Abdulrahman Zeitoun will remain behind bars for at least a few more weeks as he awaits a Sept. 12 hearing to determine his bail for allegedly stalking his ex-wife and, more recently, violating a protective order.
Zeitoun, the protagonist of author Dave Eggers’ acclaimed 2009 account of post-Katrina injustice, “Zeitoun,” was sent back to jail last week for allegedly violating a protective order by telephoning Kathy Zeitoun on Aug. 16. Because of that allegation, Criminal District Court Judge Keva Landrum-Johnson revoked Zeitoun’s $50,000 cash bond in the stalking case.
Last year, Judge Frank Marullo acquitted Zeitoun on charges of trying to kill Kathy Zeitoun and then allegedly asking a fellow Orleans Parish jail inmate to kill her for $20,000.
Since then, the painting contractor has twice landed back in jail, accused of menacing Kathy Zeitoun over a period of several months.
Zeitoun, 56, appeared in court Tuesday before Landrum-Johnson delayed the scheduled bail hearing.
Assistant District Attorney David Pipes said he will argue that the judge should raise Zeitoun’s bail to $250,000, the original amount set after his indictment in June.
Zeitoun’s attorney, J.C. Lawrence, acknowledges Zeitoun made the phone call but says he was just trying to offer his ex-wife the couple’s assets. Lawrence said he plans to subpoena Kathy Zeitoun to testify at the bail hearing.

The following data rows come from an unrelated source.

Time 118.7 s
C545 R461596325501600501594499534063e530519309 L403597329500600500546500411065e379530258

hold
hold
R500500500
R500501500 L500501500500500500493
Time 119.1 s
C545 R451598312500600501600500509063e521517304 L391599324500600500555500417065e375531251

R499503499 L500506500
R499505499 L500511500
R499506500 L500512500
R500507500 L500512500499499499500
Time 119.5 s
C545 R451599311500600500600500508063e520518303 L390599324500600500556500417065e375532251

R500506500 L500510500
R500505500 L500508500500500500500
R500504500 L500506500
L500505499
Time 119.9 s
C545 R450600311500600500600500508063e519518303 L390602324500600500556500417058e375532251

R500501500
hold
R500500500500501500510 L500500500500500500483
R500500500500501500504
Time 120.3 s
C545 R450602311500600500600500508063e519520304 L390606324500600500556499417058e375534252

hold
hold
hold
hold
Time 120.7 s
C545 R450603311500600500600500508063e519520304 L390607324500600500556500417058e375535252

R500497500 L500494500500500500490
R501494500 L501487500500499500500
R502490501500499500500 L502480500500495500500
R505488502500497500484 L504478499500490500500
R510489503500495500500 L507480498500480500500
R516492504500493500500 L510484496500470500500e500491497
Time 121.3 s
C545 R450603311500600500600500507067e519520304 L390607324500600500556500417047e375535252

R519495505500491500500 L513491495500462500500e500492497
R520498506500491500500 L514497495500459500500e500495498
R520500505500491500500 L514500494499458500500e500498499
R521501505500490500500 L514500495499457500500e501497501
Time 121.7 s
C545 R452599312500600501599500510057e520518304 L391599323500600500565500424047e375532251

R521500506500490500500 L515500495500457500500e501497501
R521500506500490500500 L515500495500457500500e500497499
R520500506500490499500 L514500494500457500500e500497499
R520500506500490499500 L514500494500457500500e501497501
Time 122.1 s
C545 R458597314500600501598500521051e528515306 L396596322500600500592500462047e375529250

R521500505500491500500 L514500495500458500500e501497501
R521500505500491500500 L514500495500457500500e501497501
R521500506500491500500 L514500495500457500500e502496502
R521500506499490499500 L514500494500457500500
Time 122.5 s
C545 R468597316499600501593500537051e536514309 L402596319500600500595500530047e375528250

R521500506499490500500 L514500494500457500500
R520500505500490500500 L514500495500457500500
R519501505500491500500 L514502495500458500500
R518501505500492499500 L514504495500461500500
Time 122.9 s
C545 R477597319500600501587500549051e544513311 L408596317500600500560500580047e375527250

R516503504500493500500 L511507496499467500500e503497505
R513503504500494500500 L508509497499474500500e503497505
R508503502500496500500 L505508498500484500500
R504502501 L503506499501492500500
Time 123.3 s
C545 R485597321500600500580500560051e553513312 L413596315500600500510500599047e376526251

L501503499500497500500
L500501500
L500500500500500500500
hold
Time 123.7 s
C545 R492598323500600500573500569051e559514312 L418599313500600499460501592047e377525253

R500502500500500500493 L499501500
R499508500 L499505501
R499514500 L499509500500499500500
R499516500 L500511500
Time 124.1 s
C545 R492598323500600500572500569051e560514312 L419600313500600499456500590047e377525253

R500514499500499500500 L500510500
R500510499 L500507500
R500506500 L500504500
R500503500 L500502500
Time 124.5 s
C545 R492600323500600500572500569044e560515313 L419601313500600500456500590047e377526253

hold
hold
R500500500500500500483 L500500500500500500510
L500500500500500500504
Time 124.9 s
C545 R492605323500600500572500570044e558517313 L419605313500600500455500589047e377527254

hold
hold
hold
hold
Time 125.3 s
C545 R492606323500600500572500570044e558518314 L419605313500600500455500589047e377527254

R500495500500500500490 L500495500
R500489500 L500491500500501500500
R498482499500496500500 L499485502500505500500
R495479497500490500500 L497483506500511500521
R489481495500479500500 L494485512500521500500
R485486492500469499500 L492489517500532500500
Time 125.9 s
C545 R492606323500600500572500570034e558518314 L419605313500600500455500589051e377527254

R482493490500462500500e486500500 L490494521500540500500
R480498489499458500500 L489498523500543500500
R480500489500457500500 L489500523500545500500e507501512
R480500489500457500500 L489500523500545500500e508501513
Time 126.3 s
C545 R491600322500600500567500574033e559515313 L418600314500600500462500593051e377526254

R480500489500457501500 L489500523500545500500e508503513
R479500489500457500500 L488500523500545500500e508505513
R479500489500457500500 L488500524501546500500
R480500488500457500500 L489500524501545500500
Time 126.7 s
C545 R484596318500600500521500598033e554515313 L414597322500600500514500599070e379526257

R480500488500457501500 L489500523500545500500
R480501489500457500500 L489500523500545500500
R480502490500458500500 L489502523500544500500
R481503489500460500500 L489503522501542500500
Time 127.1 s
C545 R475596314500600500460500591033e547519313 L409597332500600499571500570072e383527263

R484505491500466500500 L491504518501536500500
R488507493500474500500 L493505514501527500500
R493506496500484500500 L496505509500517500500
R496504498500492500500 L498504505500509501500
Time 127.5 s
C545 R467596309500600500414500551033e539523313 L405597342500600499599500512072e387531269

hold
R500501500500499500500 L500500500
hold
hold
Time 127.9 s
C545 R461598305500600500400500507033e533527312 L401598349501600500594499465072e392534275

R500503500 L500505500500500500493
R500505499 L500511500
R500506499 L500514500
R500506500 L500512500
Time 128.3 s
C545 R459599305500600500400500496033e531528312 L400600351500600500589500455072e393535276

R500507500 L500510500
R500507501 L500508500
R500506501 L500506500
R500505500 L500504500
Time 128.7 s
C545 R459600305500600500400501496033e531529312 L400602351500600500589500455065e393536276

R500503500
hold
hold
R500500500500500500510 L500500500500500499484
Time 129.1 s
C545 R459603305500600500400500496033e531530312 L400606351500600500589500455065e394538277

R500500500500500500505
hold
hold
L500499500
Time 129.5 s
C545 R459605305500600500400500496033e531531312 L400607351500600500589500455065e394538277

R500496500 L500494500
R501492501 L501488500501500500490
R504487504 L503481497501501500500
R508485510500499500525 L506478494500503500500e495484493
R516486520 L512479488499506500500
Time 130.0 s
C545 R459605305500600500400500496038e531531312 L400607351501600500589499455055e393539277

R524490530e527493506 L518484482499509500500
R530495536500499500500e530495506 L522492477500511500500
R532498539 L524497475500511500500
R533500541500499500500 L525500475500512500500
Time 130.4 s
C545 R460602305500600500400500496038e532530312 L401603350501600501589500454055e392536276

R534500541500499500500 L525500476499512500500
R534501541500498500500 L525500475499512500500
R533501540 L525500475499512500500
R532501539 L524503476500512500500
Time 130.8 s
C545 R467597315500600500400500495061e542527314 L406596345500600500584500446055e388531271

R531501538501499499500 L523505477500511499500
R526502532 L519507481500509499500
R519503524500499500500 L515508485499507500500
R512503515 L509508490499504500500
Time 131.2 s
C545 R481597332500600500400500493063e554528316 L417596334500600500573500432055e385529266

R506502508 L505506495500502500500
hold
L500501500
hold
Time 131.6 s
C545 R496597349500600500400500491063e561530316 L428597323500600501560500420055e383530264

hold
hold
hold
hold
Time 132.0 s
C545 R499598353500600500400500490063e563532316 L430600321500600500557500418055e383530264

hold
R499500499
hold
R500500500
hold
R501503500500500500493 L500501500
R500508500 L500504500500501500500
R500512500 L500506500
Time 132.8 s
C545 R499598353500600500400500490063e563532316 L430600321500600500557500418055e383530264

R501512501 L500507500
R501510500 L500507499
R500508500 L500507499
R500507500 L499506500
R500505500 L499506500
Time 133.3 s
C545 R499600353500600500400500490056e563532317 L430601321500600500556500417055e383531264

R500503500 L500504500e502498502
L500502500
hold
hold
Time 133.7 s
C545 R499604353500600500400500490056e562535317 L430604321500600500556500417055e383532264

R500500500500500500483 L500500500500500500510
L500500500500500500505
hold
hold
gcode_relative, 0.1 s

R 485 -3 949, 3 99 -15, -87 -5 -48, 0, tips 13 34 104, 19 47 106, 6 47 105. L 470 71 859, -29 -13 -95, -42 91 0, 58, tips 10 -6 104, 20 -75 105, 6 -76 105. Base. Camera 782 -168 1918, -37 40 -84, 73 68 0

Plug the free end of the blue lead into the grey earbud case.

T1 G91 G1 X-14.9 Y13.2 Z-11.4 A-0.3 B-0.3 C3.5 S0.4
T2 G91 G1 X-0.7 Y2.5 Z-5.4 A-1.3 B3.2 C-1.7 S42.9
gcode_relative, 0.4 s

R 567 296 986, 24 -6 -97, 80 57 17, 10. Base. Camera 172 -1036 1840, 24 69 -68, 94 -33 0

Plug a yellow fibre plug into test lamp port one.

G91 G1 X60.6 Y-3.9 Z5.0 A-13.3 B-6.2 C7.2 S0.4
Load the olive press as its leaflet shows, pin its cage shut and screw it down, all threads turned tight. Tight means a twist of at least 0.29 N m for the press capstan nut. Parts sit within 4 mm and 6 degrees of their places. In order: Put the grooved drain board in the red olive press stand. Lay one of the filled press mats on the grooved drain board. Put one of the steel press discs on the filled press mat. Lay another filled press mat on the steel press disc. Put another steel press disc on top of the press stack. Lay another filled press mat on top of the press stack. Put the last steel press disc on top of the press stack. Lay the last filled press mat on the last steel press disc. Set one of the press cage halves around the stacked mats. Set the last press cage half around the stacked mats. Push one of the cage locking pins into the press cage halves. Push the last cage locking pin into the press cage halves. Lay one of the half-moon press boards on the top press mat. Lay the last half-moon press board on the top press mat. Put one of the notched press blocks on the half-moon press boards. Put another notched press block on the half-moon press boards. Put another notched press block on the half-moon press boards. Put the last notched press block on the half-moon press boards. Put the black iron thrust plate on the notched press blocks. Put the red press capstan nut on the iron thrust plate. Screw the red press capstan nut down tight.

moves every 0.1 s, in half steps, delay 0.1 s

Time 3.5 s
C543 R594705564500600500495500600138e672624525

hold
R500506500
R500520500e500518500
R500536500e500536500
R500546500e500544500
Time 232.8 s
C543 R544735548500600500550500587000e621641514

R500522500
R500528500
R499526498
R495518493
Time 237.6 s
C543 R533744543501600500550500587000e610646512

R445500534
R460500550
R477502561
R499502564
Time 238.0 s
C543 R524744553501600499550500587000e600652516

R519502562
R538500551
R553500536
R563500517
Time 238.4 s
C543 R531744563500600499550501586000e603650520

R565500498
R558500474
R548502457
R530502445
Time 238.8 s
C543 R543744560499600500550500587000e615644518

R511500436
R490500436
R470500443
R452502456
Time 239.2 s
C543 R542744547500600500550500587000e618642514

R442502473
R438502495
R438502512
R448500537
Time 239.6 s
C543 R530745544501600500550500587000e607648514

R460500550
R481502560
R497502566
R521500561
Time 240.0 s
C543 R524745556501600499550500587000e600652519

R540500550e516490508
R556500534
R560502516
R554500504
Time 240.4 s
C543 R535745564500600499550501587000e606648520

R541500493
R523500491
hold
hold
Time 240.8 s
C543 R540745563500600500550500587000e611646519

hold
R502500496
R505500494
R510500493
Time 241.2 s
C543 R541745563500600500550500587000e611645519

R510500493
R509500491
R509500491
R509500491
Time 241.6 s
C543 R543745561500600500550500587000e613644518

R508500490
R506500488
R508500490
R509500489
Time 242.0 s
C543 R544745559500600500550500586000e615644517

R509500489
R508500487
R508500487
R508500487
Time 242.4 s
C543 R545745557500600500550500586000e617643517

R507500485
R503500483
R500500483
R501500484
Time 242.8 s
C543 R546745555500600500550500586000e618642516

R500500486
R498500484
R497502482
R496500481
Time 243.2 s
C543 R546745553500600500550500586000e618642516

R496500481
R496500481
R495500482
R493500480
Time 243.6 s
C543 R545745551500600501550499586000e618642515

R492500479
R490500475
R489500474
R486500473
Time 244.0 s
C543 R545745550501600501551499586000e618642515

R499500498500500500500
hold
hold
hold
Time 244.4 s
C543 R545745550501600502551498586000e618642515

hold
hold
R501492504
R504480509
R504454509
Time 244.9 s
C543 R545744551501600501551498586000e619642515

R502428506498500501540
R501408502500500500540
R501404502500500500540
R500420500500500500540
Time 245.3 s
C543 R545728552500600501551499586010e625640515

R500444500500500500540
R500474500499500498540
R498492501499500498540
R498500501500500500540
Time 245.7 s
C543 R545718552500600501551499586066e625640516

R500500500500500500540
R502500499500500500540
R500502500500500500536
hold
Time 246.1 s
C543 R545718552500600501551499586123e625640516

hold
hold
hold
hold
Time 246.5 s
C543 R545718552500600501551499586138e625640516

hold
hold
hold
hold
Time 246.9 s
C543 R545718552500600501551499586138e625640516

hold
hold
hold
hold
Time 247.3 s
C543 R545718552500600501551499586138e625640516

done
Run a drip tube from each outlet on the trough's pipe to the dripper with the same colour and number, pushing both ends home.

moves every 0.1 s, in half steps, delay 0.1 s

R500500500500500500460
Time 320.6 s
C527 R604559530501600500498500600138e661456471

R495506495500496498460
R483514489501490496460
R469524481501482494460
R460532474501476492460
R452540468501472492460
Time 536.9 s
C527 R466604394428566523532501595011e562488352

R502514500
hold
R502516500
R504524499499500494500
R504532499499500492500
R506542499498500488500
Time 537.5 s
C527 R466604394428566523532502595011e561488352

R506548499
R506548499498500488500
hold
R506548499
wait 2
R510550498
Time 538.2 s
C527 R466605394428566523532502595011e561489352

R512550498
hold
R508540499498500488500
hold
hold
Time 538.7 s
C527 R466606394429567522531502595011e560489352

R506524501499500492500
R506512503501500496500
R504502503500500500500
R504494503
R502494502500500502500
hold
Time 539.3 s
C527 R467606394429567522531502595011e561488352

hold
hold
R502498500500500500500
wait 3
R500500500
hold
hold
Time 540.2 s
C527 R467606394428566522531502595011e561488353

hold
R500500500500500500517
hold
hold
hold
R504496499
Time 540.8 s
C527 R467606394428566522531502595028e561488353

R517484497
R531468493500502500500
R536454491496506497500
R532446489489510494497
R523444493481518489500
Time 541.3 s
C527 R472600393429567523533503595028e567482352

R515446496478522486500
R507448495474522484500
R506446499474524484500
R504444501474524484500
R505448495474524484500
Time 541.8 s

The last time she took the witness stand, at the murder trial last year, Kathy Zeitoun said her ex-husband beat her with a tire iron and tried to kill her at Prytania Street and Jackson Avenue in July 2012. She also has testified that Zeitoun’s abuse of her started many years earlier.
Kathy Zeitoun says her ex-husband has continued to make contact with her, directly or through third parties, under the guise of hashing out a deal to split up their properties. But she says it’s just a ruse and that he has refused to come to terms over nine New Orleans properties that she says are hemorrhaging money.
In the recent phone call, Zeitoun asked her to “draw up a document and I will sign over entire properties to you,” according to a tape recording of the call. “Because in the end, nobody’s going to have anything, the way we’re going.”
Lawrence has described the allegations against Zeitoun as the result of “a divorce that has gone bad, on steroids.”
But Kathy Zeitoun called it a threatening, continuing pattern of attempts by her ex-husband to stay connected to her.
She also disputed a claim by Lawrence that she lodged a complaint about the phone call only after Zeitoun later insisted that he be allowed to keep one of the properties to live in.
She said she never received any such letter from him and that she’s struggling financially, having never received any support from Zeitoun for herself or their four children since their divorce a few years ago.